Index: docs/CompileCudaWithLLVM.rst
===================================================================
--- /dev/null
+++ docs/CompileCudaWithLLVM.rst
@@ -0,0 +1,269 @@
+===================================
+Compiling CUDA C/C++ with LLVM
+===================================
+
+.. contents::
+   :local:
+
+Introduction
+============
+
+This document contains the user guides and the internals of compiling CUDA C/C++
+with LLVM. It is written for not only users who want to compile CUDA with LLVM
+but also developers who want to improve LLVM for GPUs. This
+document assumes a basic familiarity with CUDA. Information about CUDA
+programming can be found in the `CUDA programming guide
+<http://docs.nvidia.com/cuda/cuda-c-programming-guide/index.html>`_.
+
+How to Download and Build LLVM
+==============================
+
+The trunk of LLVM has the best support for CUDA. Below is a quick summary of
+downloading and building LLVM's trunk. Consult the `Getting Started
+<http://llvm.org/docs/GettingStarted.html>`_ page for more details on setting up
+LLVM.
+
+#. Checkout LLVM
+
+   * ``cd where-you-want-llvm-to-live``
+   * ``svn co http://llvm.org/svn/llvm-project/llvm/trunk llvm``
+
+#. Checkout Clang
+
+   * ``cd where-you-want-llvm-to-live``
+   * ``cd llvm/tools``
+   * ``svn co http://llvm.org/svn/llvm-project/cfe/trunk clang``
+
+#. Configure and build LLVM and Clang
+
+   * ``cd where you want to build llvm``
+   * ``mkdir build``
+   * ``cd build``
+   * ``cmake [options] <path to llvm sources>``
+
+     Some common options:
+
+     * ``-DCMAKE_INSTALL_PREFIX=directory`` --- Specify for *directory* the full
+       pathname of where you want the LLVM tools and libraries to be installed
+       (default ``/usr/local``).
+
+     * ``-DCMAKE_BUILD_TYPE=type`` --- Valid options for *type* are Debug,
+       Release, RelWithDebInfo, and MinSizeRel. Default is Debug.
+
+     * ``-DLLVM_ENABLE_ASSERTIONS=On`` --- Compile with assertion checks enabled
+       (default is Yes for Debug builds, No for all other build types).
+
+   * Run ``make``
+
+     * The default target (i.e. ``make``) will build all of LLVM.
+
+     * The ``check-all`` target (i.e. ``make check-all``) will run the
+       regression tests to ensure everything is in working order.
+
+How to Compile CUDA C/C++ with LLVM
+===================================
+
+The standard compilation of CUDA C/C++ programs consists of compiling functions
+that run on GPU (so-called *kernels*) into a virtual ISA format called *PTX*.

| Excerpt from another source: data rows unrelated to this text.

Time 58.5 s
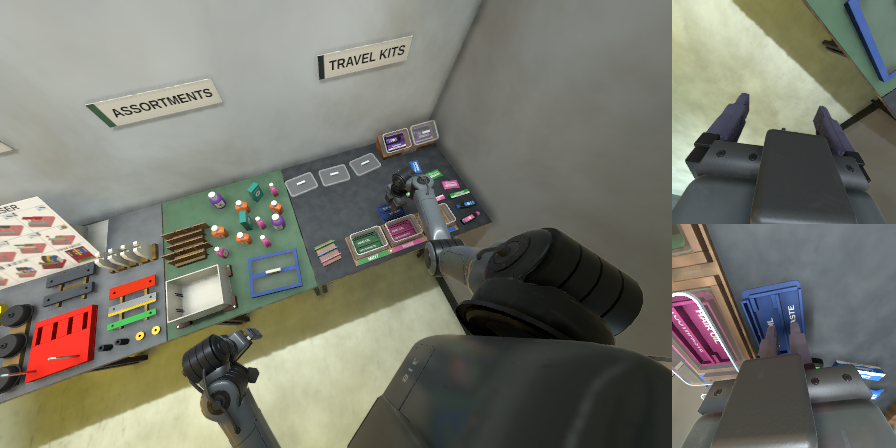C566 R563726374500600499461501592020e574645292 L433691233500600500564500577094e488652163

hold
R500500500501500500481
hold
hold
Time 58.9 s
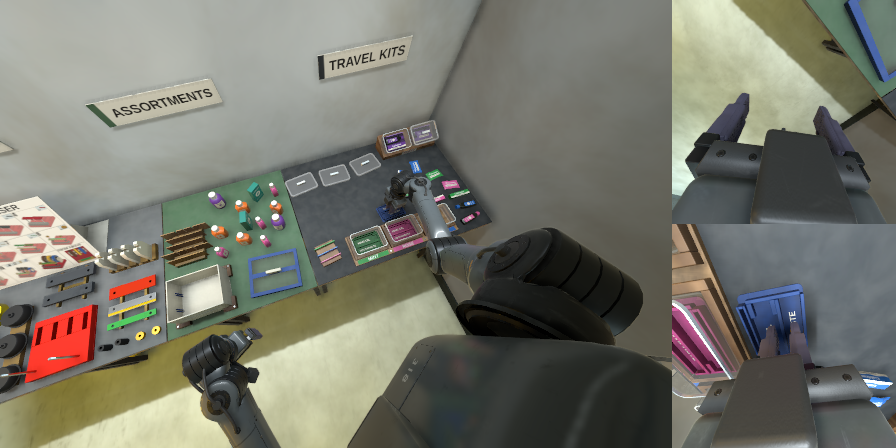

+The CUDA driver compiles PTX at runtime to the low-level machine instruction set
+called *SASS* that executes naively on GPU.
+
+Unlike OpenCL which requires *host code* (code running on
+CPU) and *device code* (code running on GPU) to be separated, CUDA mixes host
+and device code in the same translation unit (C++ source file) with special
+invocation syntax (``<<<...>>>``) that allows host code to invoke device code.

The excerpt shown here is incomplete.